A IMAGEM NUA E AS PEQUENAS PERCEPÇÕES

A IMAGEM NUA

Segundo José Gil, a imagem nua é toda aquela a que falta a significação verbal e que tende e apela ao sentido.
José Gil
Estamos então (segundo J.Gil) mergulhados num mundo de imagens-nuas, sendo a maior parte das nossas percepções e dos nossos sonhos compostos por elas, a que se associam pensamentos imperceptíveis, os chamados «pensamentos voadores» (Leibniz) que teriam mais tarde muita importância na associação livre e na cura analítica e no material imagético das técnicas de publicidade, do cinema e das artes. São elas que transportam significações mudas e informações mais ricas por vezes que as mensagens verbais.

Gottfried Leibniz

 As imagens-nuas arrastam consigo conteúdos não conscientes de sentido, de não consciência, mas não do inconsciente freudiano.
   Estas imagens produtoras de «pequenas percepções» estão associadas a forças e provocam um apelo de sentido estimulando o espírito à procura da significação verbal ausente que irá preencher o seu vazio ou nudez.
   Nalgumas obras, como os readymade de Duchamp, o apelo ao sentido é neutralizado pela inadequação das inscrições ou títulos que lhes são postos. Gera-se assim uma oscilação entre imagem e inscrição, na procura dum sentido entre uma e outra que nunca se encontra. No urinol ( Fonte ), faltava o jacto de água (ou urina) , no “Porta garrafas” não existem garrafas, etc.
   Duchamp problematizou não só aquilo que se entende por obra de arte, expondo objectos de uso comum, mas a adequação da palavra à imagem. O título ou inscrição não ajuda à compreensão do objecto, não supera aquilo que falta à sua compreensão, não o completa, mas por outro lado reforça essa falta nomeando-a verbalmente e neutralizando o apelo ao sentido através dessa inadequação entre imagem e título.
   Aqui não se trata de imagens-nuas, porque o visual não corresponde à palavra, porque esta não atribui sentido ou significado ao objecto que nos é dado a observar e é através da oscilação e da procura de sentido entre estes dois elementos que Duchamp nos mostra que uma obra adquire sentido quando existe uma certa relação com o seu sentido verbal.
   A introdução das noções de «força» e «inconsciente» modificou os conceitos clássicos da fenomenologia, principalmente os de «visível» e «invisível.
   Existe uma confusão e querela entre o estatuto do invisível e dos seus níveis ontológico e fenomenológico a que Merleau Ponty não conseguiu dar uma resposta definitiva. Ele não identifica totalmente o invisível com o inconsciente, deixando indeterminada essa definição, ou remete o visível para a fenomenologia e o invisível para a ontologia.
Merleau Ponty
   Merleau Ponty não conferia ao «invisível» uma autonomia clara.

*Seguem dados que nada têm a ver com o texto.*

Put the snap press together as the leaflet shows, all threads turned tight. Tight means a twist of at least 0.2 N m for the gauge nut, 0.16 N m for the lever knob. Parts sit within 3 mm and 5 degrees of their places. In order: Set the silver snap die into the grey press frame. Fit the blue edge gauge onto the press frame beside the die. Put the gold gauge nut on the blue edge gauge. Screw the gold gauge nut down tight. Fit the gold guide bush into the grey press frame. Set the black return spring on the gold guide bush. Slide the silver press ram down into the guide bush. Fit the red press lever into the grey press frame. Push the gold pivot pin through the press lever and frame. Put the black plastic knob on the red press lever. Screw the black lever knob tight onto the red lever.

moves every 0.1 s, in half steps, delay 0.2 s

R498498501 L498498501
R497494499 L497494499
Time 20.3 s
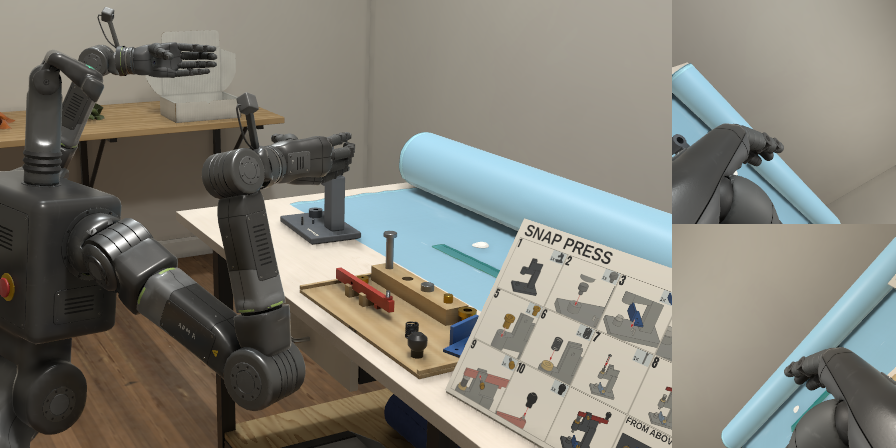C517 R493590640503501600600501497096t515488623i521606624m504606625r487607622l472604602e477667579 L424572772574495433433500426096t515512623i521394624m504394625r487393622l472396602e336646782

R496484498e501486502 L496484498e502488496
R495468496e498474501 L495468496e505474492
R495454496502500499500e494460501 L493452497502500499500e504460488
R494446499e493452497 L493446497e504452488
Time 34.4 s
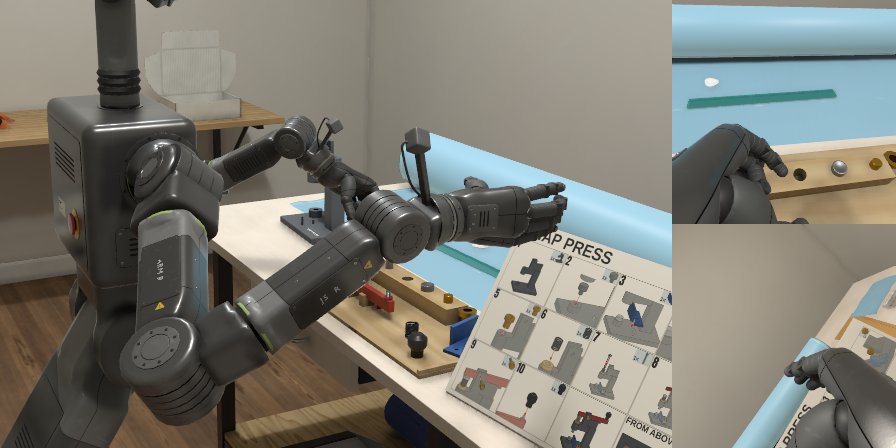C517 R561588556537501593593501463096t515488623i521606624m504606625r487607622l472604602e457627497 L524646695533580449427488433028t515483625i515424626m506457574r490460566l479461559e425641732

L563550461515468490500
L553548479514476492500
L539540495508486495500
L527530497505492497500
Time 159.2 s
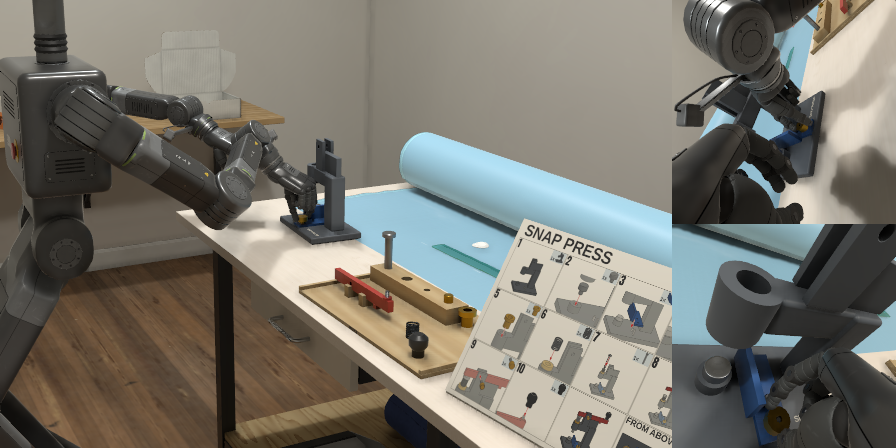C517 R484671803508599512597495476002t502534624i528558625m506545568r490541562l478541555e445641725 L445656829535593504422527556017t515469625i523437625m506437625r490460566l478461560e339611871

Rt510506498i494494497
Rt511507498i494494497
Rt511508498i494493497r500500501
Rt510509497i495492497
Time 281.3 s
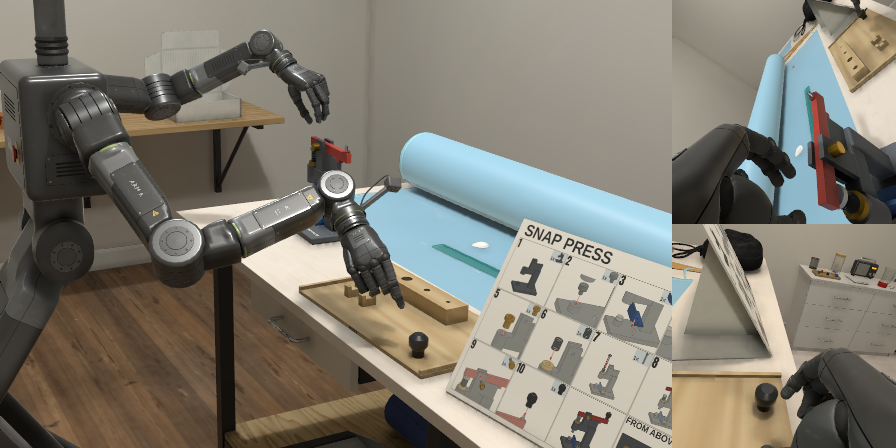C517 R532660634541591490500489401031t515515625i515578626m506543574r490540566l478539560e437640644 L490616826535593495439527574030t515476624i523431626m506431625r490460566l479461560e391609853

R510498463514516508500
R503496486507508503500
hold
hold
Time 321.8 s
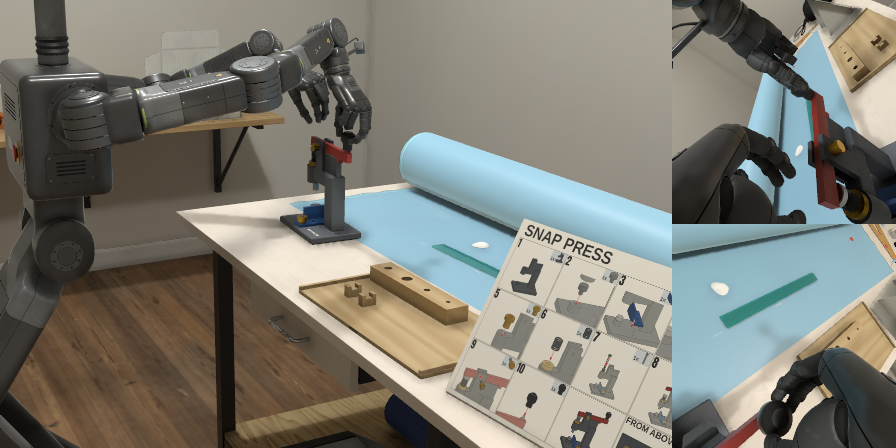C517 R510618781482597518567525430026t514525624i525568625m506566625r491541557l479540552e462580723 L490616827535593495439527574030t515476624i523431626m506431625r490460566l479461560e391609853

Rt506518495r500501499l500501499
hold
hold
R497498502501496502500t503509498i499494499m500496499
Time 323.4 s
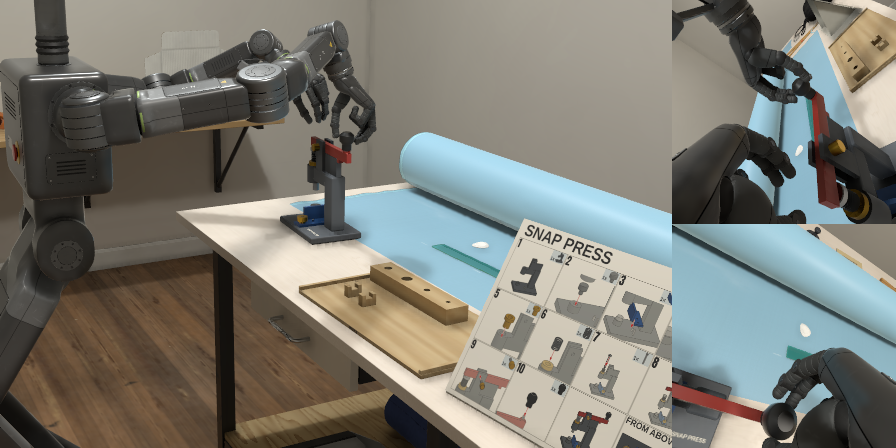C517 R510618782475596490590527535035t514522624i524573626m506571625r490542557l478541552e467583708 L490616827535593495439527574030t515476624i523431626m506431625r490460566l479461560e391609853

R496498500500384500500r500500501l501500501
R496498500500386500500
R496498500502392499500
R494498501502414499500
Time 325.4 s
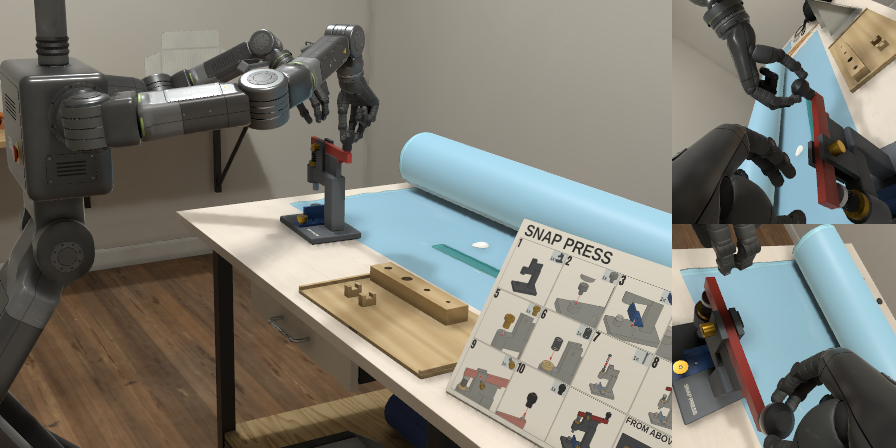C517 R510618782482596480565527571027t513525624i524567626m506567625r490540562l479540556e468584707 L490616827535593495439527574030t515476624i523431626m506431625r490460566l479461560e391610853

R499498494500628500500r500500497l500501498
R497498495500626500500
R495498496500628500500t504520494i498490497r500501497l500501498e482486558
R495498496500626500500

Para ele  o invisível “é a impercepção da percepção”,  para J.Gil o invisível “ é o experimentar de modo inconsciente, é um experienciar para além da consciência .” Existe assim, segundo J.Gil, um risco em deixar suspensa a apreensão do invisível da presença do visível. Para ele a percepção do invisível é uma “visibilidade segunda”, é o “avesso” do visível (o forro deste).
   É na estética que a percepção do invisível se torna central, pois é na arte, (principalmente na pintura segundo P. Klee) que reside o destino de tornar o invisível, visível, pois é no segundo que se descobre o primeiro. A estética vê o invisível à partida.

   AS PEQUENAS PERCEPÇÕES

“As pequenas percepções são afins da percepção artística, são sensações ínfimas, imperceptíveis que acompanham a apreensão de uma forma (pictural, musical ou outra) “ (José Gil)
   Para José Gil a percepção estética, enquanto sistema perceptivo instável é revelada através das “pequenas percepções”. Estas são sensações ínfimas, imperceptíveis situadas no centro da própria percepção, também definidas por «fenómenos de fronteira ou de limiar» e são fenómenos “não- conscientes” para os quais terá de ser formulado um novo conceito de experiência, mas não a experiência do sujeito consciente.
   “As pequenas percepções garantem a passagem do não-verbal ao linguístico (dum ritmo cromático a um ritmo poético, do gesto verbal ao gesto corporal) Os «signos intervalos» surgem quando se manifesta uma fusão significante/significado ou relação (adequada ou não) entre um título dum quadro e a imagem que o designa. Estes são sempre aderências (ou restos) da expressão ao conteúdo ( e vice versa)." 
(José Gil)
   O fenómeno «não-consciente» da comunicação artística caracteriza-se por ser próprio de «fenómenos de limiar» ou de fronteira. Estes fenómenos são apreendidos numa primeira aproximação como pertencentes ao campo das pequenas percepções e não possuem espaço de operatividade próprio, pois dependem em geral do movimento destas por se situarem na fronteira que separa e sobrepõe a consciência e o inconsciente. A ideia do “não-consciente” implica, através das pequenas percepções a consideração das forças e não das formas, ou do modo como as primeiras se inscrevem nas segundas, revelando-nos um fenómeno artístico definido por uma percepção de forças.
   Na articulação da noção de “força” e de noção de “pequenas percepções”, reside a autonomia conferida ao invisível, segundo José Gil, o que não acontecia em Merleau Ponty, onde o invisível (polo negativo) dependia do modelo perceptivo do visível (polo positivo). As noções de “força” e “intensidade” vêm assim transformar as noções clássicas de “visível” e “invisível” .
   “ A experiência estética é antes de mais nada uma experiência específica de dissolução do sujeito. É uma experiência de forças e intensidades, porque implica processos de intensidade e génese de formas que constituem a própria emergência dos signos. Sou contra uma estética que semiotiza completamente a obra, porque me parece que o que se joga na obra de arte é precisamente como nascem, como se formam os signos”
   “O olhar está sempre em oscilação entre uma percepção das formas tal como elas se apresentam e uma percepção que não é trivial. Esse equilíbrio instável é próprio da estética. Olhamos para um quadro e vemos aquilo que nos é dado pela percepção trivial. De repente o olhar tem uma espécie de vertigem e passa para um outro olhar, é aí que a percepção deixa de ser trivial e se torna estética. Ao mesmo tempo aparecem as pequenas percepções, que não são da ordem da claridade perceptiva, estão (tal como o inconsciente) no centro da claridade e da consciência, mas são estas pequenas percepções as vias de acesso que revelam os outros sistemas perceptivos meta-estáveis. ” (José Gil)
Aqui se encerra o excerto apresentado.